Si ces réactions que l’on entend souvent expriment à chaud l’angoisse légitime devant une maladie grave qui rappelle notre finitude, elles posent aussi au médecin une question parfois éludée mais toujours présente à son esprit : doit-on dire la vérité à la personne malade, ou plutôt, quelle vérité partager avec elle ?

 

 

De la théorie à la pratique

 

Cette question peut être l’objet de débats théoriques passionnants.
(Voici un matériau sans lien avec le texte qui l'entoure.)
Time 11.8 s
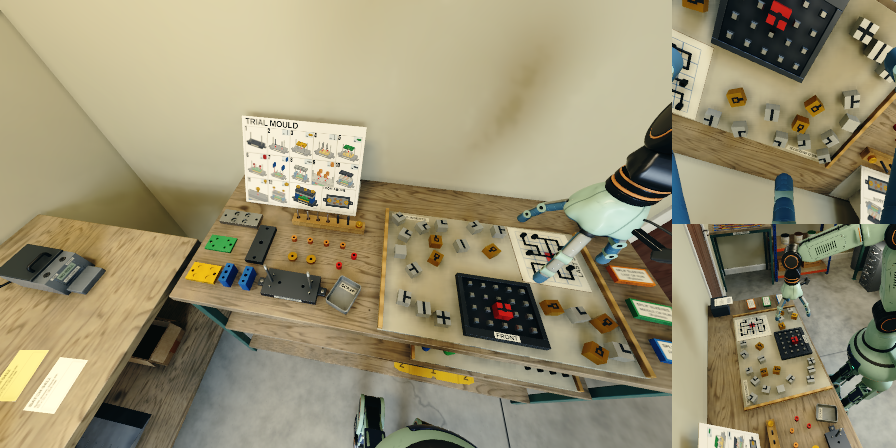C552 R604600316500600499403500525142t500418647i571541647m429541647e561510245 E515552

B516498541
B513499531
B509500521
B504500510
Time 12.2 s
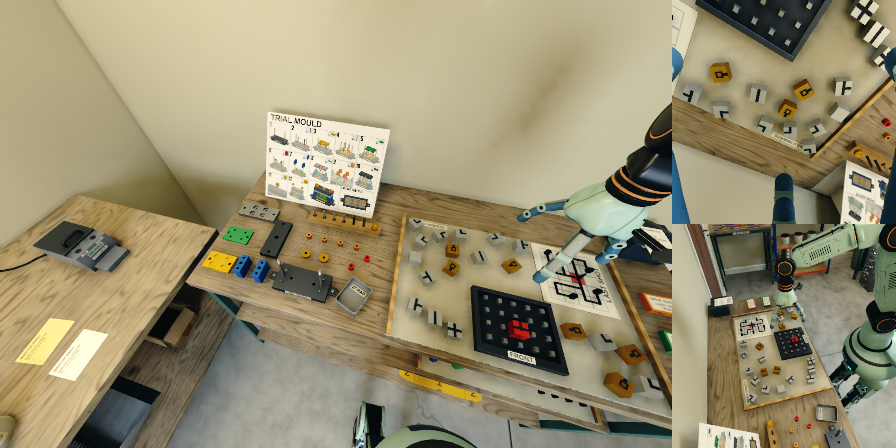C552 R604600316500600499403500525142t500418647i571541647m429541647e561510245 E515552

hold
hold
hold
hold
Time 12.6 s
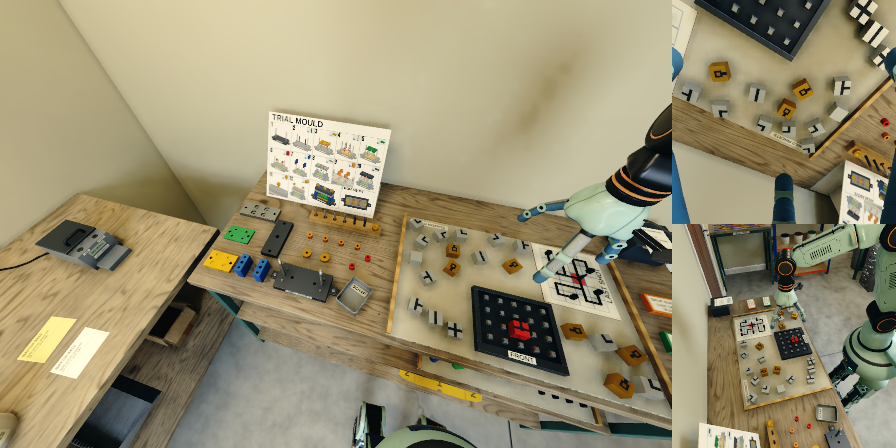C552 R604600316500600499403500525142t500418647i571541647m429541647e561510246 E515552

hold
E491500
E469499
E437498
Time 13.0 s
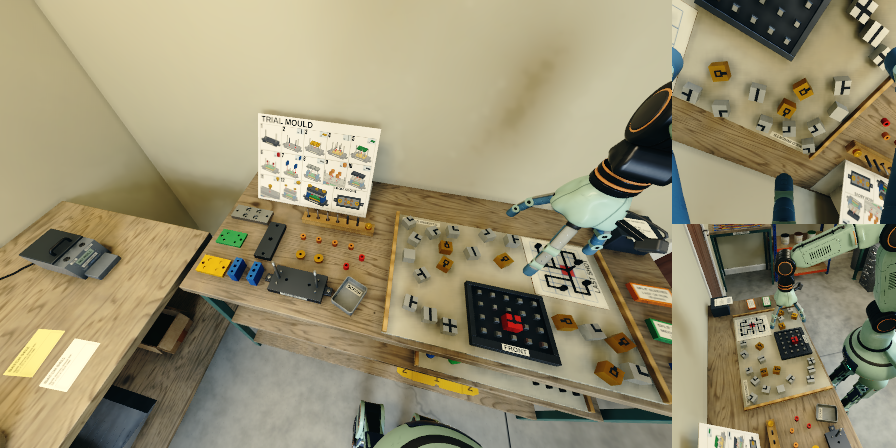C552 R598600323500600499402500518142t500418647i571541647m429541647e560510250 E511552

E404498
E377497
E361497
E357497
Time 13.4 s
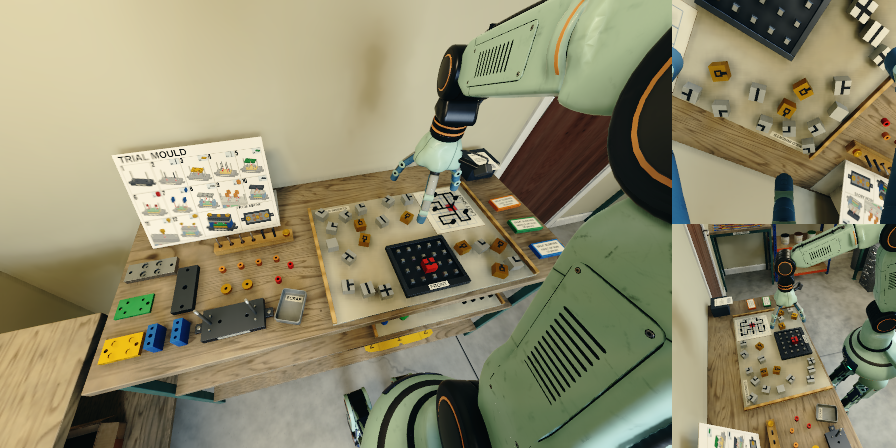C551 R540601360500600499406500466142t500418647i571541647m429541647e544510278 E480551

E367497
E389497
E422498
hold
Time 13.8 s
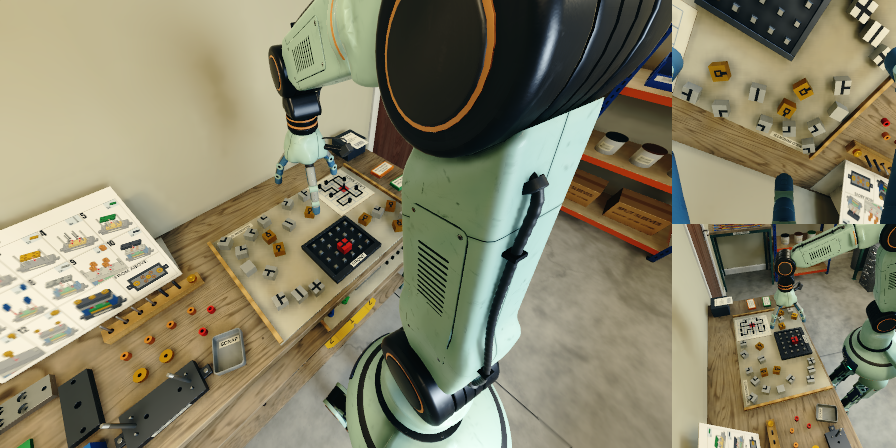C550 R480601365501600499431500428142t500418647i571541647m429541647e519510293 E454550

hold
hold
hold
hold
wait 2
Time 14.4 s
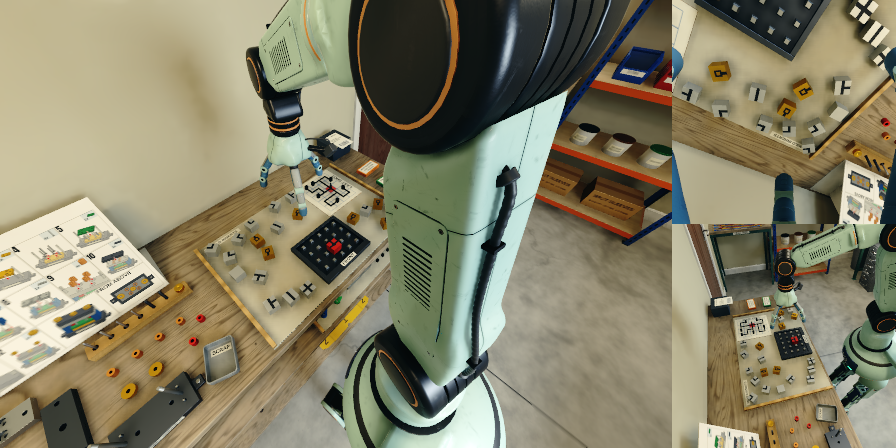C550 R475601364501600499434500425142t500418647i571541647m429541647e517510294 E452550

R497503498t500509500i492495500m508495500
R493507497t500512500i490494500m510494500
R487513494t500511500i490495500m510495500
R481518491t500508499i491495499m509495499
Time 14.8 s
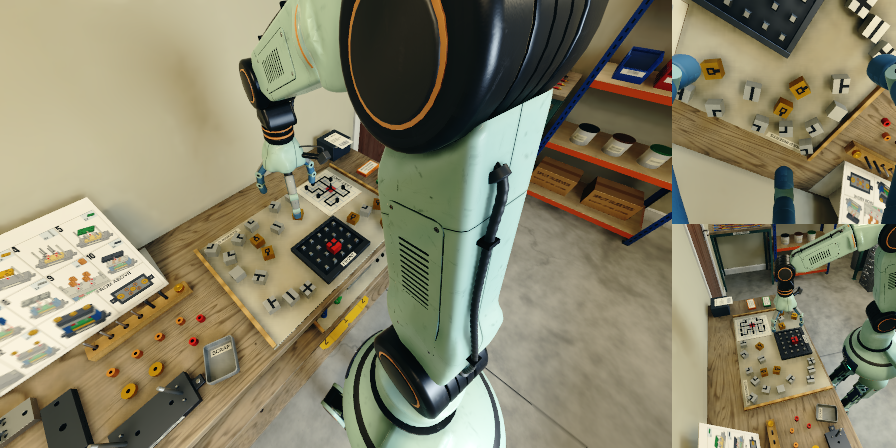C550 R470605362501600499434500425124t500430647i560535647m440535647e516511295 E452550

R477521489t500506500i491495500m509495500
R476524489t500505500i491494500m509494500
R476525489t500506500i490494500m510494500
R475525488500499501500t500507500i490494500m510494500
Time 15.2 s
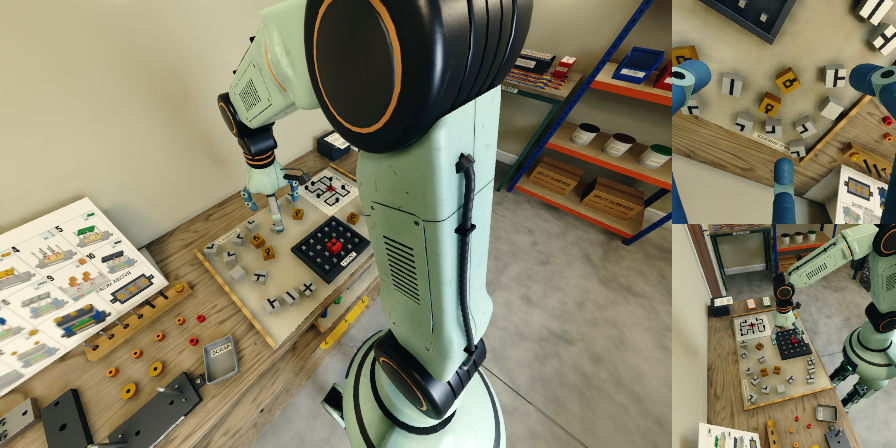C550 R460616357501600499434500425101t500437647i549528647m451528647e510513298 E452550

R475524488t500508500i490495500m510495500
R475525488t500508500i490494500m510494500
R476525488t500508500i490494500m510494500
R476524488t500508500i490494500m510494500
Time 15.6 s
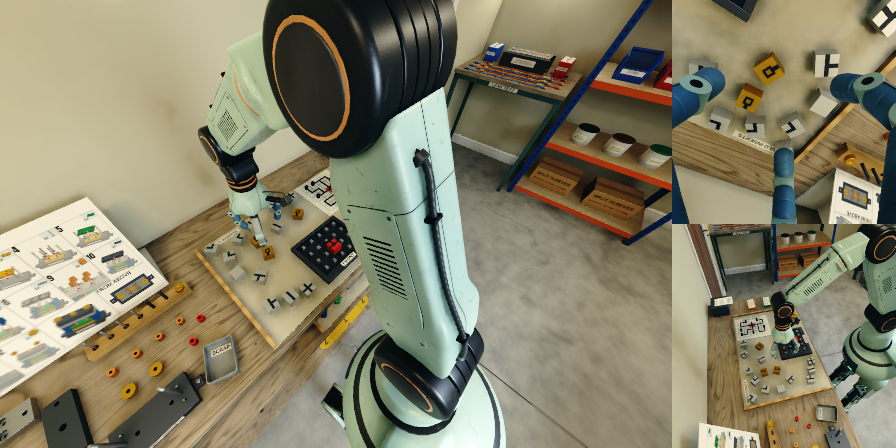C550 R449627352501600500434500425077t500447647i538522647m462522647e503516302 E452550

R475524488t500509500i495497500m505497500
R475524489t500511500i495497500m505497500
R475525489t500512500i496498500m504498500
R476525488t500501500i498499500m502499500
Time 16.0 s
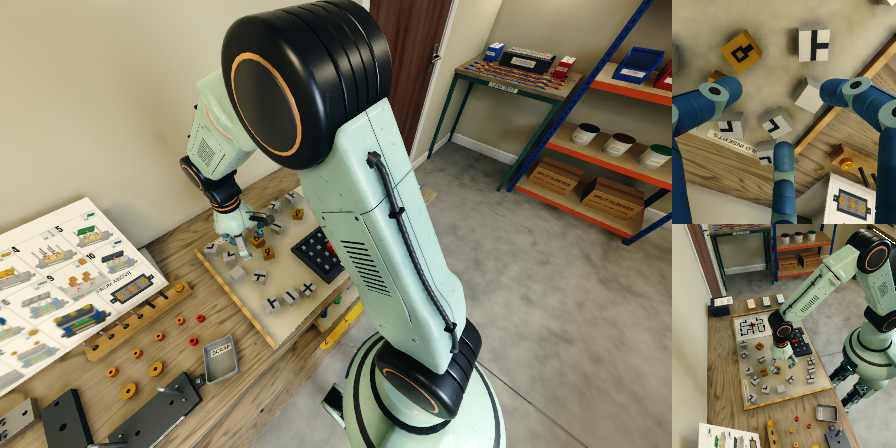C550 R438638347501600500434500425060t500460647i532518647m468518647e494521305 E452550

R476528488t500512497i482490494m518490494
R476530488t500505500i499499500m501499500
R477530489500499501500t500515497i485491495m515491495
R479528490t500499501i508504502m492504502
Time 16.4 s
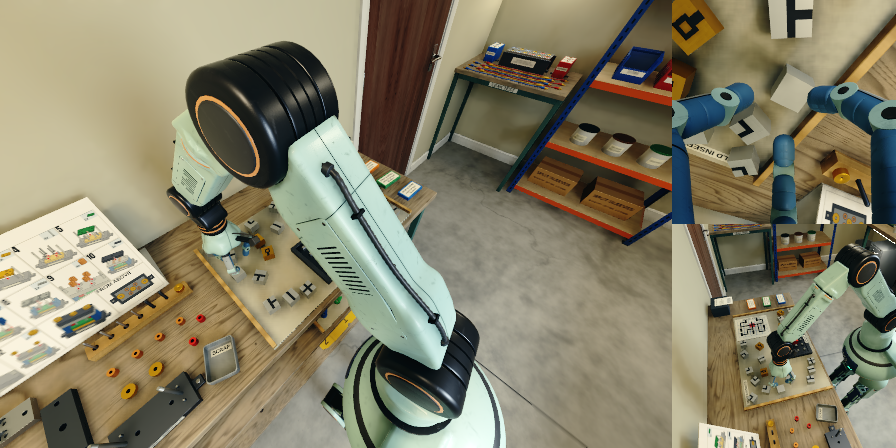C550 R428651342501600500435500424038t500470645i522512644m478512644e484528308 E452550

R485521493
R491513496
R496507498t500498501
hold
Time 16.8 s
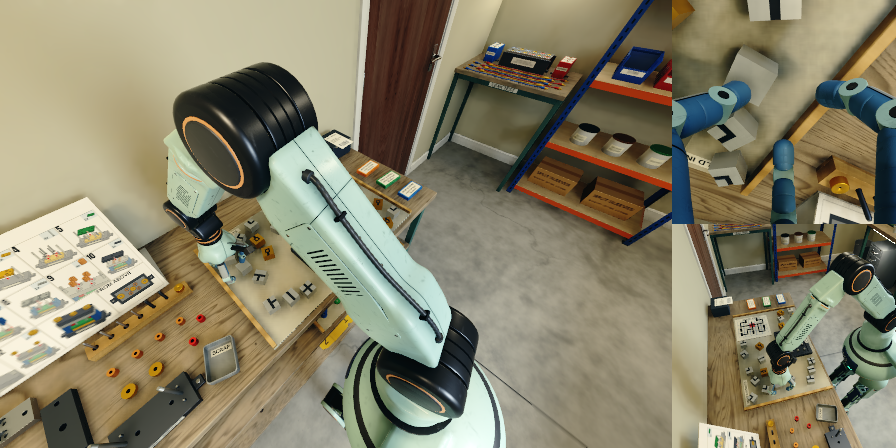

Mais dans la pratique quotidienne, elle est difficile pour le médecin car les réponses qu’il apporte dépendent à la fois de son attitude personnelle face à la maladie et à la mort, de sa perception de la personne malade et du respect qu’il lui doit. Avant d’apporter quelques éléments de réflexion, qui ne sont, à un moment donné de sa vie, que l’approche de l’auteur de ces lignes, régulièrement confronté à cette question, il paraît important d’essayer de prendre la mesure de ce que représente la maladie grave susceptible d’entraîner la mort, non seulement pour la personne malade, mais aussi pour son entourage familial et pour le médecin lui-même.

 

 

Du diagnostic au pronostic

 

La première tâche qui s’impose au médecin est d’établir un diagnostic, de préciser la ou les causes de la maladie. A partir du diagnostic, il va pouvoir conseiller un ou des traitements. A partir du diagnostic et des traitements possibles, il pourra évaluer le pronostic, c’est-à-dire l’évolution prévisible en terme de qualité et de durée de vie. Cette démarche engage la responsabilité du médecin de qui l’on attend avant tout de ne se tromper, ni de diagnostic, ni de traitement. L’autre aspect du rôle du médecin est de faire accepter les traitements qui paraissent les plus adaptés. Parfois, un choix est nécessaire, ce qui n’est possible que dans le dialogue et la confiance mutuelle.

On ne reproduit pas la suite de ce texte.